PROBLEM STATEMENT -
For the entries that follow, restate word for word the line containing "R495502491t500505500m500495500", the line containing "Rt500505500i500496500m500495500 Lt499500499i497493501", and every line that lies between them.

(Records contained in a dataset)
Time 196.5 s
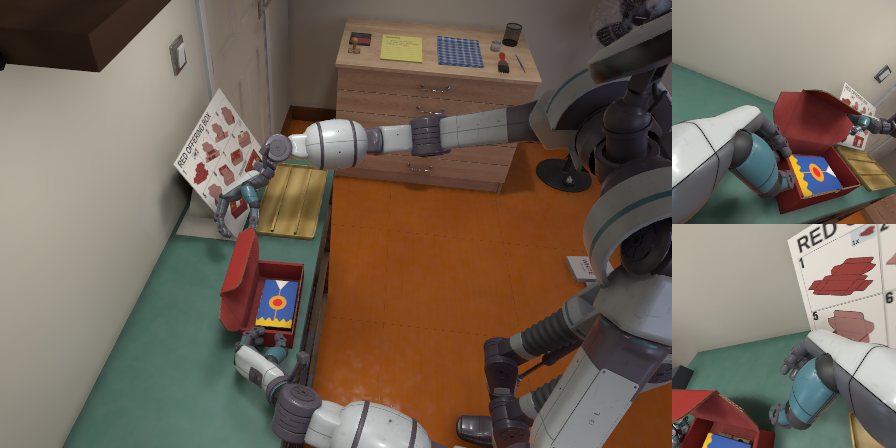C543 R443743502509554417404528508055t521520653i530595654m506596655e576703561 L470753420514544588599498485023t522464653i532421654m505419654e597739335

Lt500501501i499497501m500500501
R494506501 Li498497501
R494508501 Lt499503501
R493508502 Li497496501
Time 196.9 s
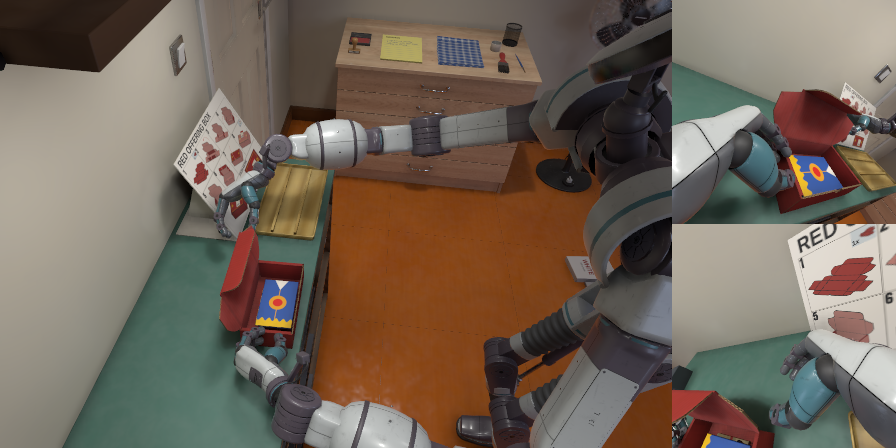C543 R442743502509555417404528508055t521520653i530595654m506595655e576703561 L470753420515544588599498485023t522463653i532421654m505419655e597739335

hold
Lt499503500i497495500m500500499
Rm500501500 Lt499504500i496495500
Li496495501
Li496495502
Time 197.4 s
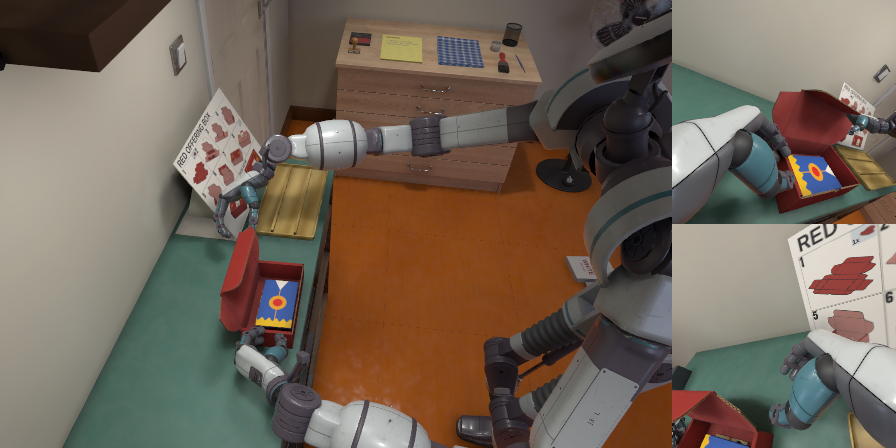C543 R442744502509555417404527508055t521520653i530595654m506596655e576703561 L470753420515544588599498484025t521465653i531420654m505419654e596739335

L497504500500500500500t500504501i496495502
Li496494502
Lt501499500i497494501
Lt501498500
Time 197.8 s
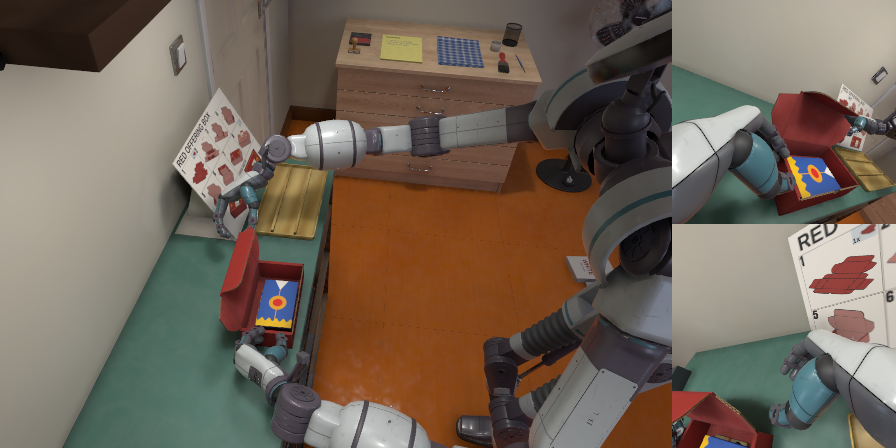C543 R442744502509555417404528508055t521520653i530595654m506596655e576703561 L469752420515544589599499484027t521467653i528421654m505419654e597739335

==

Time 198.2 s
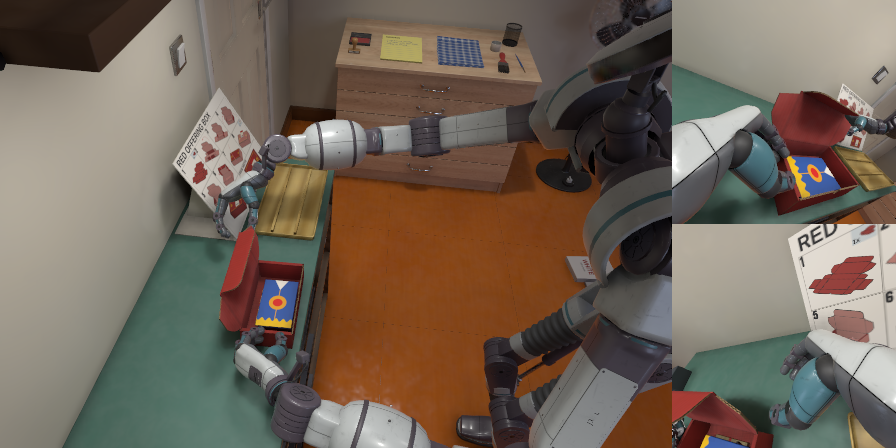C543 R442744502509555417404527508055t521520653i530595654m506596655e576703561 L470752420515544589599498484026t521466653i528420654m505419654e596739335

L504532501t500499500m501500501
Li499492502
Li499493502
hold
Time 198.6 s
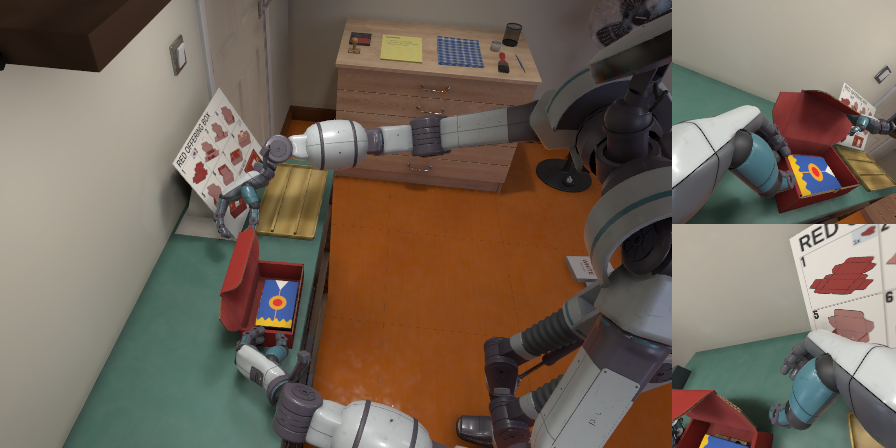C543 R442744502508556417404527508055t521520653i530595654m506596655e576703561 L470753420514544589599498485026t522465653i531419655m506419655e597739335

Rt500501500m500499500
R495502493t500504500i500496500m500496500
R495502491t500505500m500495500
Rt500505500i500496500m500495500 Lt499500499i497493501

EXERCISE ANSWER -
R495502491t500505500m500495500
Rt500505500i500496500m500495500 Lt499500499i497493501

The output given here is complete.